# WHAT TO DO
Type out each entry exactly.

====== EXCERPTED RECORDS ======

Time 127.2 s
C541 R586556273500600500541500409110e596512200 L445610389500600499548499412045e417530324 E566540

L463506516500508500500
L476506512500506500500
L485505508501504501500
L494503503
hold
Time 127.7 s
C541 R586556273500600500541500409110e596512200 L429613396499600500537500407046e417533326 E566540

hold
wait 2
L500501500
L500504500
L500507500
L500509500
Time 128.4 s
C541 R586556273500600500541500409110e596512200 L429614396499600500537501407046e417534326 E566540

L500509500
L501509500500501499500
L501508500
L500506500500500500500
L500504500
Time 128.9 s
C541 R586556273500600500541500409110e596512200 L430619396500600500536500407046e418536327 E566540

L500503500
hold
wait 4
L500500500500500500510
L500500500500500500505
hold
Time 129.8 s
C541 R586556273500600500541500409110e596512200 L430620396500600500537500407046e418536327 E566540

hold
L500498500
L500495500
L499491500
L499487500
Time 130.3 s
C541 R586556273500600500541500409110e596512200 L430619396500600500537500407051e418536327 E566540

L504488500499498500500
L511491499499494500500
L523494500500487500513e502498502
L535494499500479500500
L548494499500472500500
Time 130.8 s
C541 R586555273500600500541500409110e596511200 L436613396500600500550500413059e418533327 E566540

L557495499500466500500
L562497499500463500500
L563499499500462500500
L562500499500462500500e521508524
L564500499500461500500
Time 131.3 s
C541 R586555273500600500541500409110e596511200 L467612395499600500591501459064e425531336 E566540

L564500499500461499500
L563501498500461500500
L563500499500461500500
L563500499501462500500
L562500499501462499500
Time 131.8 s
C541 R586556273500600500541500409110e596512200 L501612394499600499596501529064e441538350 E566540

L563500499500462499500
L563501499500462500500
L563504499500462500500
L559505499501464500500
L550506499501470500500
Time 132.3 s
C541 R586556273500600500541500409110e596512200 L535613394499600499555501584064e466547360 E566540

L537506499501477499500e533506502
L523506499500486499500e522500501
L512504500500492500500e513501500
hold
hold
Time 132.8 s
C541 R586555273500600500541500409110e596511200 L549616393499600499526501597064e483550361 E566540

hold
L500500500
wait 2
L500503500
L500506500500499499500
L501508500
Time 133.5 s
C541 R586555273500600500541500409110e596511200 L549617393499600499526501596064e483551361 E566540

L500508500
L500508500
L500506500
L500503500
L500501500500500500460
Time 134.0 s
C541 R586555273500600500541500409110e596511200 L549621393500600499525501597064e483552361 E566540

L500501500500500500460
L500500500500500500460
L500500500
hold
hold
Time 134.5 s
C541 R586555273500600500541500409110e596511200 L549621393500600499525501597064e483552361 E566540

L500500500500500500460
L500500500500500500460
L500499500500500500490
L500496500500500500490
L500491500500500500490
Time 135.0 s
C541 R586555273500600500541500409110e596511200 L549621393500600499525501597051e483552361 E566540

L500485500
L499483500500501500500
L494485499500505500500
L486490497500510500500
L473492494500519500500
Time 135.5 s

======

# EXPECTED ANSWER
Time 127.2 s
C541 R586556273500600500541500409110e596512200 L445610389500600499548499412045e417530324 E566540

L463506516500508500500
L476506512500506500500
L485505508501504501500
L494503503
hold
Time 127.7 s
C541 R586556273500600500541500409110e596512200 L429613396499600500537500407046e417533326 E566540

hold
wait 2
L500501500
L500504500
L500507500
L500509500
Time 128.4 s
C541 R586556273500600500541500409110e596512200 L429614396499600500537501407046e417534326 E566540

L500509500
L501509500500501499500
L501508500
L500506500500500500500
L500504500
Time 128.9 s
C541 R586556273500600500541500409110e596512200 L430619396500600500536500407046e418536327 E566540

L500503500
hold
wait 4
L500500500500500500510
L500500500500500500505
hold
Time 129.8 s
C541 R586556273500600500541500409110e596512200 L430620396500600500537500407046e418536327 E566540

hold
L500498500
L500495500
L499491500
L499487500
Time 130.3 s
C541 R586556273500600500541500409110e596512200 L430619396500600500537500407051e418536327 E566540

L504488500499498500500
L511491499499494500500
L523494500500487500513e502498502
L535494499500479500500
L548494499500472500500
Time 130.8 s
C541 R586555273500600500541500409110e596511200 L436613396500600500550500413059e418533327 E566540

L557495499500466500500
L562497499500463500500
L563499499500462500500
L562500499500462500500e521508524
L564500499500461500500
Time 131.3 s
C541 R586555273500600500541500409110e596511200 L467612395499600500591501459064e425531336 E566540

L564500499500461499500
L563501498500461500500
L563500499500461500500
L563500499501462500500
L562500499501462499500
Time 131.8 s
C541 R586556273500600500541500409110e596512200 L501612394499600499596501529064e441538350 E566540

L563500499500462499500
L563501499500462500500
L563504499500462500500
L559505499501464500500
L550506499501470500500
Time 132.3 s
C541 R586556273500600500541500409110e596512200 L535613394499600499555501584064e466547360 E566540

L537506499501477499500e533506502
L523506499500486499500e522500501
L512504500500492500500e513501500
hold
hold
Time 132.8 s
C541 R586555273500600500541500409110e596511200 L549616393499600499526501597064e483550361 E566540

hold
L500500500
wait 2
L500503500
L500506500500499499500
L501508500
Time 133.5 s
C541 R586555273500600500541500409110e596511200 L549617393499600499526501596064e483551361 E566540

L500508500
L500508500
L500506500
L500503500
L500501500500500500460
Time 134.0 s
C541 R586555273500600500541500409110e596511200 L549621393500600499525501597064e483552361 E566540

L500501500500500500460
L500500500500500500460
L500500500
hold
hold
Time 134.5 s
C541 R586555273500600500541500409110e596511200 L549621393500600499525501597064e483552361 E566540

L500500500500500500460
L500500500500500500460
L500499500500500500490
L500496500500500500490
L500491500500500500490
Time 135.0 s
C541 R586555273500600500541500409110e596511200 L549621393500600499525501597051e483552361 E566540

L500485500
L499483500500501500500
L494485499500505500500
L486490497500510500500
L473492494500519500500
Time 135.5 s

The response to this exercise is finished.